Abstract

We report on a boy with diabetes mellitus and a phenotype indicating glucokinase (GCK) insufficiency, but a normal GCK gene examination applying direct gene sequencing. The boy was referred for diabetes mellitus at 7.5 years old. His father, grandfather and great grandfather suffered type 2 DM. Several blood glucose profiles showed (BG) of 6.5–10 mmol/L L. After three years on neutral insulin Hagedorn (NPH) in a dose of 0.3 IU/kg/day haemoglobin A1c (HbA1c) was 6.8%. Treatment was changed to sulphonylurea 750 mg a day, and after 4 years HbA1c was 7%. At that time a multiplex ligation-dependent amplification gene dosage assay (MLPA) was done, revealing a whole GCK gene deletion. Medical treatment was ceased, and after one year HbA1c was 6.8%. This case underscores the importance of a MLPA examination if the phenotype of a patient is strongly indicative of GCK insufficiency and no mutation is identified using direct sequencing.

1. Introduction

Monogenic diabetes results from a mutation in a single gene. Most cases are autosomal dominant inherited, but may be recessive inherited, mitochondrial inherited, or be due to a de novo mutation [1]. Monogenic diabetes should be considered when diabetes is inherited through more than two generations. A common cause of monogenic diabetes, Maturity Onset Diabetes of the Young (MODY) is mutations in the glucokinase (GCK) gene (MODY2). MODY2 is characterized by moderately elevated fasting and postprandial blood glucose levels. Treatment is usually unnecessary [1]. Until recently, mutation screening has been restricted to denaturing high-performance liquid chromatography (dHPLC) or direct sequence analyses. However these methods do not detect large heterozygous deletion mutations.
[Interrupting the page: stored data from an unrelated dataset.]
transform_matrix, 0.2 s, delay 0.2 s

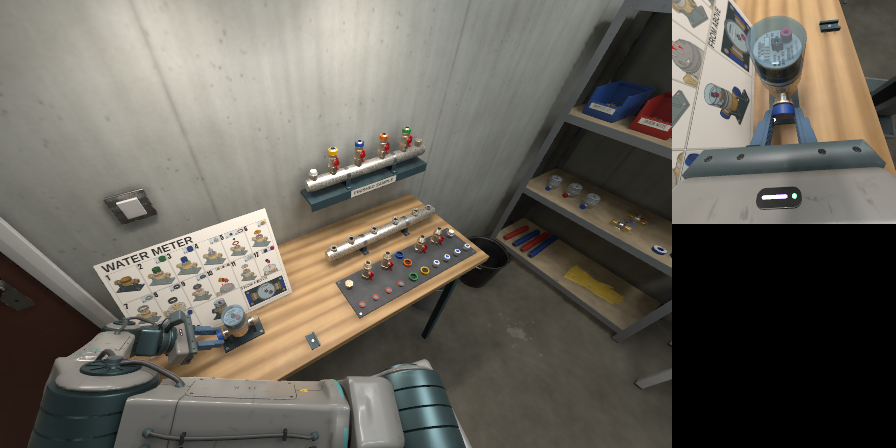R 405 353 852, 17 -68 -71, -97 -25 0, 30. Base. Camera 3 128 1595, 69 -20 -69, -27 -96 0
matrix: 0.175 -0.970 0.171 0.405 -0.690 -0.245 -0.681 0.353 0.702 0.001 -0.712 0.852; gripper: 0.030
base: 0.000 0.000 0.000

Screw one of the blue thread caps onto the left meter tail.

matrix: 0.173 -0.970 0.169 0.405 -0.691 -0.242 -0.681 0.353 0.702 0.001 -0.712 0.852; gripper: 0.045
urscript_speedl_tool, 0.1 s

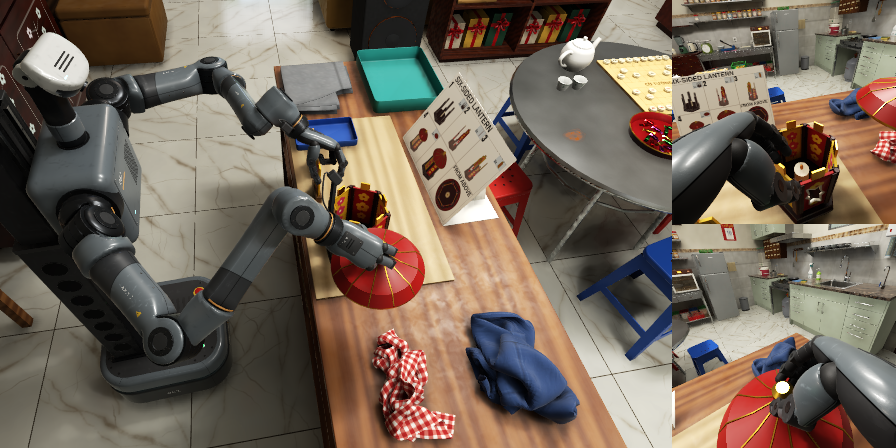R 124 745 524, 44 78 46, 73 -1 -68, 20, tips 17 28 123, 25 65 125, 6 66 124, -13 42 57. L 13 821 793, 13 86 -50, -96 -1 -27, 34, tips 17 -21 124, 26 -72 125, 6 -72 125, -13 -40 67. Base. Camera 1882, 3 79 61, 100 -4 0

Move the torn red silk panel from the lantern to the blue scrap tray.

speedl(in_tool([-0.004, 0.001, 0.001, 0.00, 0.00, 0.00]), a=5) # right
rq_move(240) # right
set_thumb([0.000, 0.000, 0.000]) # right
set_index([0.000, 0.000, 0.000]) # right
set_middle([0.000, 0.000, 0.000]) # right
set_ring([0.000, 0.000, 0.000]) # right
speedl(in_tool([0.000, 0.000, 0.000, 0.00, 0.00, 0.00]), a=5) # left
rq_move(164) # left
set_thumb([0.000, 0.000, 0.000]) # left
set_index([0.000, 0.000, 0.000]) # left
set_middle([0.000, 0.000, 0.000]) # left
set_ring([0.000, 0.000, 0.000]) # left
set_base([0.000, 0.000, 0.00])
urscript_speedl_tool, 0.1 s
We report on a boy with diabetes mellitus and a phenotype indicating GCK insufficiency, but a normal GCK gene examination applying direct gene sequencing.

2. Case Report

The boy was referred for diabetes mellitus (DM) at 7.5 year old, with two fasting blood glucoses (BG) of 7-8 mmol/L and a HbA1c of 6.4%. He was born at term with a birth weight of 2800 g and a birth length of 51 cm. He was slightly retarded. An MRI of the brain was normal apart from an arachnoideal cyst at cisterna ambiens. The parents were nonconsanguineous. The father, grandfather, two of the grandfather’s brothers, and the great grandfather were diagnosed with type 2 DM (Figure 1). The grandfather died at 54 years old. The pedigree indicated that the patient might have monogenic diabetes. However, gene sequencing of all GCK exons, intron-exon boundaries, and the promoter did not reveal any mutations. After several BG profiles of 6.5–10 mmol/L, the boy was treated with NPH insulin 8 IE in the morning (0.3 IE insulin per kg body weight). After three years on NHP 8 IE once a day, HbA1c was 6.8%. Stimulated C-peptide was 842 pmol/L, and the boy was tested negative for GAD65 and IA2 autoantibodies. The treatment was changed to sulphonylurea 750 mg a day. After four years on sulphonylurea, HbA1c was 7.0%. At that time a multiplex ligation-dependent amplification dosage assay (MLPA) revealed a whole GCK gene deletion (Figure 2). The GCK gene deletion was not identified in the parents and a brother, indicating that the deletion was a de novo mutation. The sulphonylurea treatment was ceased. One year later, HbA1c was unchanged 6.8%. An array comparative genomic hybridization of the whole genome did not reveal other mutations, and only the GCK gene was deleted.

3. Discussion

Most GCK mutations are single nucleotide mutations, which can be detected by dHPLC or direct gene sequencing [2, 3]. GCK deletion mutations are very rare [4]. Until now a whole GCK deletion in nonsyndromic patients have only been reported one time [2]. In syndromic patients, whole GCK gene deletions have been reported in combination with multiple gene deletions [5, 6]. In our patient, the pedigree and the phenotype gave a strong suspicion of a GCK mutation, and a de novo mutation with a whole GCK gene deletion was detected by MLPA. The relative low birth weight can be explained by the mother not having the GCK mutation and the fetus having the GCK mutation, which indirectly decreases fetal insulin secretion and thereby fetal growth [7]. This case emphasizes the importance of gene dosage analysis by MLPA in patients suspected for a GCK mutation, and no mutation was identified applying direct sequencing.

Conflict of Interests

N. H. Birkebæk, J. S. Sørensen, J. Vikre-Jørgensen, P. K. A. Jensen, O. Pedersen, and T. Hansen have no conflict of interests.